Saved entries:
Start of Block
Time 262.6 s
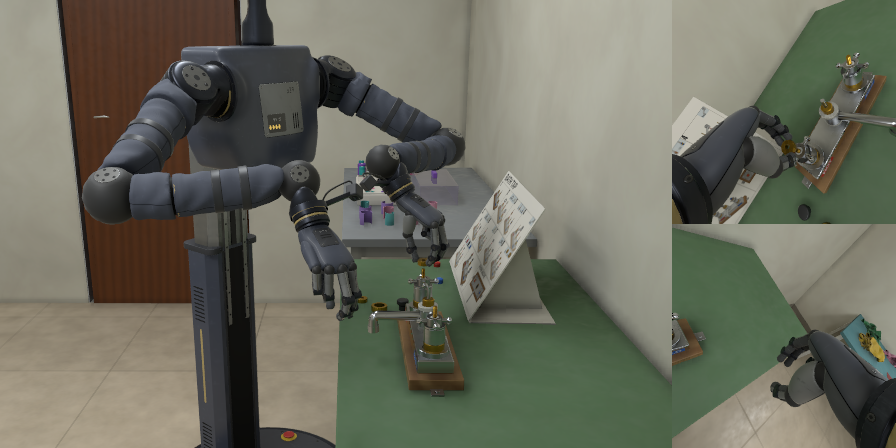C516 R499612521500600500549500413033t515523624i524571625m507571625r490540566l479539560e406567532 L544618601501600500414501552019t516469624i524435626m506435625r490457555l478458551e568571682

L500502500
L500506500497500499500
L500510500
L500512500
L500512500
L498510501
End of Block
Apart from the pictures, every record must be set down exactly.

Time 262.6 s
C516 R499612521500600500549500413033t515523624i524571625m507571625r490540566l479539560e406567532 L544618601501600500414501552019t516469624i524435626m506435625r490457555l478458551e568571682

L500502500
L500506500497500499500
L500510500
L500512500
L500512500
L498510501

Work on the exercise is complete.